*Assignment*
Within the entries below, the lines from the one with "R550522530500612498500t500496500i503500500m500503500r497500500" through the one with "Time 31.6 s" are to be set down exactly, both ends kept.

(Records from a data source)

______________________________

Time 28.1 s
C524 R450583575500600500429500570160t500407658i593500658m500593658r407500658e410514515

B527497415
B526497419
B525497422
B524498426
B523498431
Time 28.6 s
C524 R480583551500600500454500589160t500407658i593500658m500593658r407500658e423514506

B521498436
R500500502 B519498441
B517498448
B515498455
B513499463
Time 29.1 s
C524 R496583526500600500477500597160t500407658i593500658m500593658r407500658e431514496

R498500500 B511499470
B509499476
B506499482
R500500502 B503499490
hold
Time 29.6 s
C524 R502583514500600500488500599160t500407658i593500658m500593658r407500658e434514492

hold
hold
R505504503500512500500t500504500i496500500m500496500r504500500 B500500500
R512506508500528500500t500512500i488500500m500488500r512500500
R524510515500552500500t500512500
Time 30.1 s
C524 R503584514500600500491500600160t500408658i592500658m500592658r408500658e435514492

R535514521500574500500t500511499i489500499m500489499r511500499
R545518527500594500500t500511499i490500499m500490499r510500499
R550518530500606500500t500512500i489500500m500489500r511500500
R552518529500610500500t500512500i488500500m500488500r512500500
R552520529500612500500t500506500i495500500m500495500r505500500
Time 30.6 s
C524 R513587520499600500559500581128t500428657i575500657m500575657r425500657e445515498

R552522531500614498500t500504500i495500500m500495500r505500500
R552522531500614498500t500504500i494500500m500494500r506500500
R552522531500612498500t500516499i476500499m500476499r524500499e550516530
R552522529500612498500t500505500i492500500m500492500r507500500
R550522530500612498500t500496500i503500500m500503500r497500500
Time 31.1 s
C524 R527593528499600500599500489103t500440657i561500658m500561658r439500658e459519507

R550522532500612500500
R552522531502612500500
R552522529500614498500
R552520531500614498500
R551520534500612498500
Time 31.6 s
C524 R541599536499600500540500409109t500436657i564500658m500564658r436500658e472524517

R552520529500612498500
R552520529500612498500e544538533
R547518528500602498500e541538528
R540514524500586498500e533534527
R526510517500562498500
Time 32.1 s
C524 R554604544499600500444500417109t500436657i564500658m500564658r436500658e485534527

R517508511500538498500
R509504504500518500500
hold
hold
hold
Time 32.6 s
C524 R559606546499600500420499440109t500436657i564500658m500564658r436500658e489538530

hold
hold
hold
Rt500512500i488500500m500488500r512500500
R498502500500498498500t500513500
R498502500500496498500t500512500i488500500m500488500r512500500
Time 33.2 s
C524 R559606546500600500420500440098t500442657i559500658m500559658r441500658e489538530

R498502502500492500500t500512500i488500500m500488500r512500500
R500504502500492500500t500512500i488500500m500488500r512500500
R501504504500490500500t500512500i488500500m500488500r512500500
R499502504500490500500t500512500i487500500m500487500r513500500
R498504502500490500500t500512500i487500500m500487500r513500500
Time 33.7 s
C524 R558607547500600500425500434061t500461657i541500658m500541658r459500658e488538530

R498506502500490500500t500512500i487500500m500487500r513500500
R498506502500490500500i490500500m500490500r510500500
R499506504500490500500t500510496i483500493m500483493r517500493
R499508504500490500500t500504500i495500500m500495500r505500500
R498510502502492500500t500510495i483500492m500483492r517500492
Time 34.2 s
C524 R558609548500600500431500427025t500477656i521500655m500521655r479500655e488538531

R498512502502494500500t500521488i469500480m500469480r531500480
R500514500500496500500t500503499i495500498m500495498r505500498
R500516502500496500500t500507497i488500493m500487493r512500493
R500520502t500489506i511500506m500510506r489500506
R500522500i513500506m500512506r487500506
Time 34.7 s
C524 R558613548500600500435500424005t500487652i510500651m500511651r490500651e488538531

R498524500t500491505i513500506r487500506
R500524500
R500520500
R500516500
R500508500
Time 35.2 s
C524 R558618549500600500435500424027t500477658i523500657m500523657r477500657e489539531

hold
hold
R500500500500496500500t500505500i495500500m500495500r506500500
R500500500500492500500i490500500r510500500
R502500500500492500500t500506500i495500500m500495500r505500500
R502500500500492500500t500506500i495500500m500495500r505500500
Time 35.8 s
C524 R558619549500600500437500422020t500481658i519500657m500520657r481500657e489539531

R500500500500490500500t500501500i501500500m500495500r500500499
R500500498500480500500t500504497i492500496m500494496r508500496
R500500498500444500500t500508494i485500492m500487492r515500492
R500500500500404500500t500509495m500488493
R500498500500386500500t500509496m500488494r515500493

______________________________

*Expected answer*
R550522530500612498500t500496500i503500500m500503500r497500500
Time 31.1 s
C524 R527593528499600500599500489103t500440657i561500658m500561658r439500658e459519507

R550522532500612500500
R552522531502612500500
R552522529500614498500
R552520531500614498500
R551520534500612498500
Time 31.6 s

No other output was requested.